An API endpoint on a Dataiku API node#
Many data science workloads call for a real-time API framework, where queries sent to an API endpoint receive an immediate response.
As a means of comparison to other deployment contexts, this section presents how to monitor a model under a real-time API framework staying entirely within Dataiku.
Additional prerequisites#
In addition to the shared prerequisites, you’ll also need:
A Design node connected to the API Deployer and an API node.

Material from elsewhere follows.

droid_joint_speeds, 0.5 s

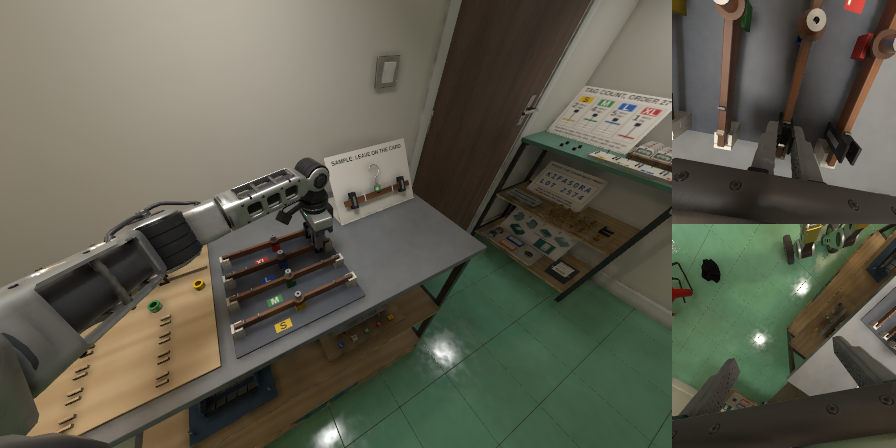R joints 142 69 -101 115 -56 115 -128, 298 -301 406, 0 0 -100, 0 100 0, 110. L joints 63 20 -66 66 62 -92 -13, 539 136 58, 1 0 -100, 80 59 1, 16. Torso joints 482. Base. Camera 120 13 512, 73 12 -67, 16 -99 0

Consult the documentation for setting up an API node from the Launchpad and accessing API query logs.
A Design node connected to the API Deployer and an API node.
The Event server installed and configured for audit logging.
Deploy the model as an API endpoint#
The starter project already contains the API endpoint that we want to monitor, and so the next step is pushing a version of an API service including the endpoint to the API Deployer.
From the top navigation bar, navigate to More Options (…) > API Designer.
Open the pokemon API service.
Note how it includes one prediction endpoint called guess using the model found in the Flow.
Click Publish on Deployer and Publish to confirm publishing v1 of the service to the API Deployer.
Once the API service exists on the API Deployer, we can deploy the service to an infrastructure.
From the waffle menu in the top navigation bar, click Local (or Remote) Deployer.
Click Deploying API Services.
In the Deployments tab of the API Deployer, find the API version that you just pushed to the API Deployer, and click Deploy.
If not already selected, choose an infrastructure.
Click Deploy and Deploy again to confirm.
Note
To review the mechanics of real-time API deployment in greater detail, please see Tutorial | Real-time API deployment.
Generate activity on the API endpoint#
Before we set up the monitoring portion of this project, we need to generate some activity on the API endpoint so that we have actual data on the API node to retrieve in the feedback loop.
Within the Status tab of the deployment, navigate to the Run and test subtab for the guess endpoint.
Click Run All to send several test queries to the API node.
Create a feedback loop on the API endpoint#
Now direct your attention to the Dataiku Monitoring (API) Flow zone. Just like the batch Flow zone, we have an Evaluate recipe that takes two inputs (a dataset of predictions and a saved model) and outputs a model evaluation store. However, there are two subtle differences.
API node log data#
The input data in this context comes directly from the API node. As explained in Tutorial | API endpoint monitoring, the storage location of this data differs for Dataiku Cloud and self-managed users.
Follow the steps in Audit trail on Dataiku Cloud to access API node queries.
Once you’ve imported this dataset, replace pokemon_on_static_api_logs with the apinode_audit_logs dataset as the input to the Evaluate recipe in the Dataiku Monitoring (API) Flow zone.
The pokemon_on_static_api_logs dataset must point to the storage of the API endpoint prediction logs according to the Event server’s configuration. An admin can find this information under Administration > Settings > Event Server on the Design node.
Open the pokemon_on_static_api_logs dataset. There will be an error that it is does not exist.
Navigate to the Settings tab.
In the Files subtab, select the Read from connection specific to the configuration of your Event server.
Click Browse to navigate the file directory, and find the Path specific to the configuration of your Event server.
Click api-node-query, and then select the name of the API deployment for this project.
Click OK, and see a path ending with your API deployment.
Click List Files to observe which logs are available, and Save when ready.
After pointing this dataset to the correct prediction logs, we can now explore it. Each row is an actual prediction request answered by our model. You can find all the features that were requested, the resulting prediction, with details and other technical data.
Warning
Although we are showing a local filesystem storage for the API node logs to make the project import easier, in a real situation, any file-based cloud storage is highly recommended. This data can grow quickly, and it will not decrease unless explicitly truncated.
It would also be common to activate partitioning for this dataset.
The Evaluate recipe with API node logs as input#
Another subtle difference between the Evaluate recipe in the API Flow zone compared to the Batch Flow zone is the option to automatically handle the input data as API node logs.
With this activated (detected by default), you do not need to care about all the additional columns or the naming.
Open the Evaluate recipe in the Dataiku Monitoring (API) Flow Zone.
Confirm that the input dataset will be handled as API node logs.
Click Run to produce a model evaluation of the API node logs.
Note
If using a version of Dataiku prior to 11.2, you will need to add a Prepare recipe to keep only the features and prediction columns, and rename them to match the initial training dataset convention.
Create a one-click monitoring loop#
After understanding these details, you should also be aware that since version 12, users can simplify this process by building the entire feedback loop directly from the API endpoint in the API Designer.
From the top navigation bar of the Design node, navigate to More Options (…) > API Designer.
Open the pokemon API service.
Navigate to the Monitoring panel for the guess endpoint.
Click Configure to create a monitoring loop for this endpoint.
Click OK, and then return to the Flow to see the new zone, which, in this case, duplicates the work of the existing Dataiku Monitoring (API) Flow zone.